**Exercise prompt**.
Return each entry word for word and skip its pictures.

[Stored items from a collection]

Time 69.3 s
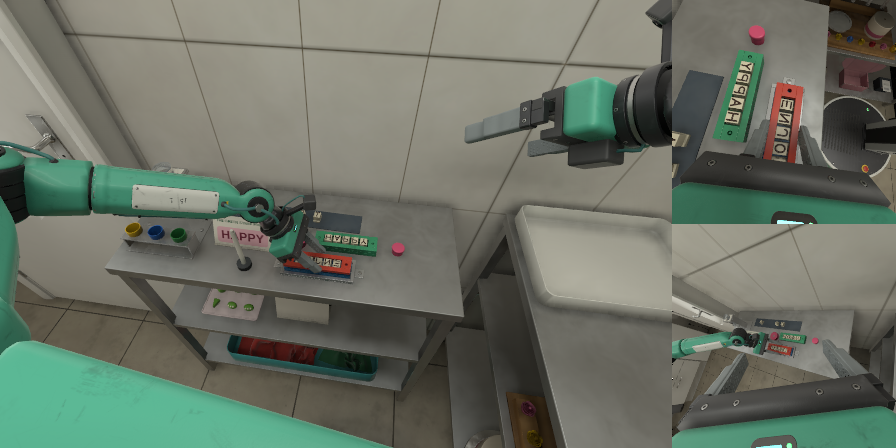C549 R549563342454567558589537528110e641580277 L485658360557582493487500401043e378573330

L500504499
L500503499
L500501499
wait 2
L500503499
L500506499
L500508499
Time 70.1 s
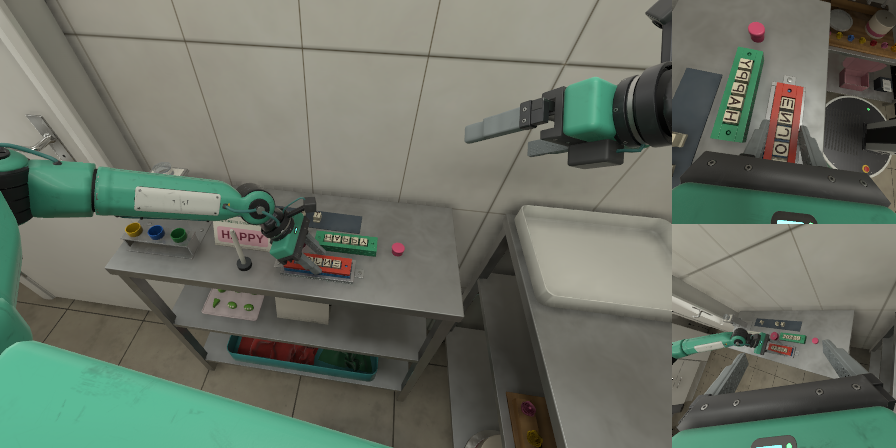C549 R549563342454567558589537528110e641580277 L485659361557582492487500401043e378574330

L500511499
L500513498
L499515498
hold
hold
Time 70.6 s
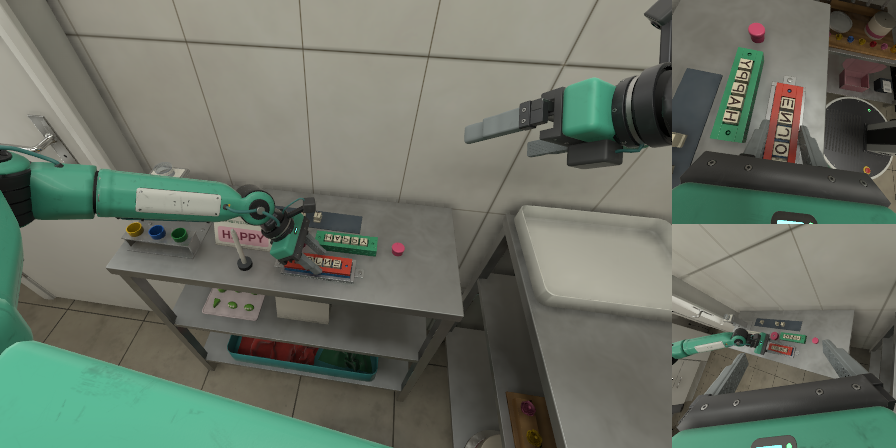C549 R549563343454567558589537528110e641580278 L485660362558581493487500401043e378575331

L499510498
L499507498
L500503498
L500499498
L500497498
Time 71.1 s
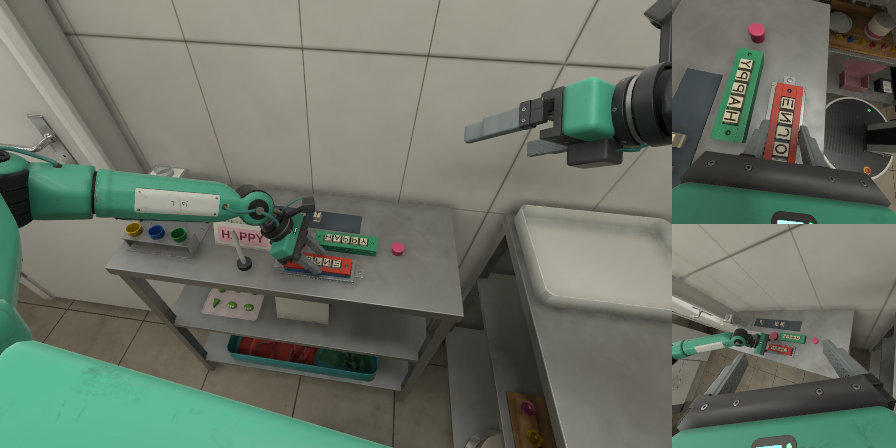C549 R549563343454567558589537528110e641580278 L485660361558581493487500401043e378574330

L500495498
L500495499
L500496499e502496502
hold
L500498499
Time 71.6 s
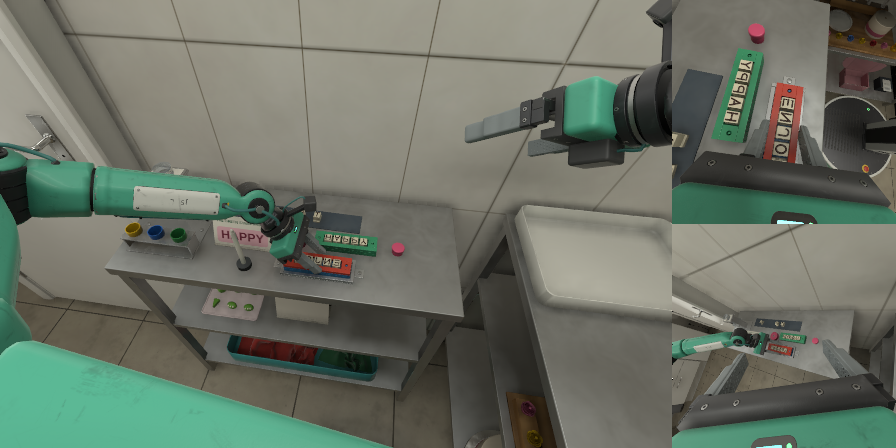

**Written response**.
Time 69.3 s
C549 R549563342454567558589537528110e641580277 L485658360557582493487500401043e378573330

L500504499
L500503499
L500501499
wait 2
L500503499
L500506499
L500508499
Time 70.1 s
C549 R549563342454567558589537528110e641580277 L485659361557582492487500401043e378574330

L500511499
L500513498
L499515498
hold
hold
Time 70.6 s
C549 R549563343454567558589537528110e641580278 L485660362558581493487500401043e378575331

L499510498
L499507498
L500503498
L500499498
L500497498
Time 71.1 s
C549 R549563343454567558589537528110e641580278 L485660361558581493487500401043e378574330

L500495498
L500495499
L500496499e502496502
hold
L500498499
Time 71.6 s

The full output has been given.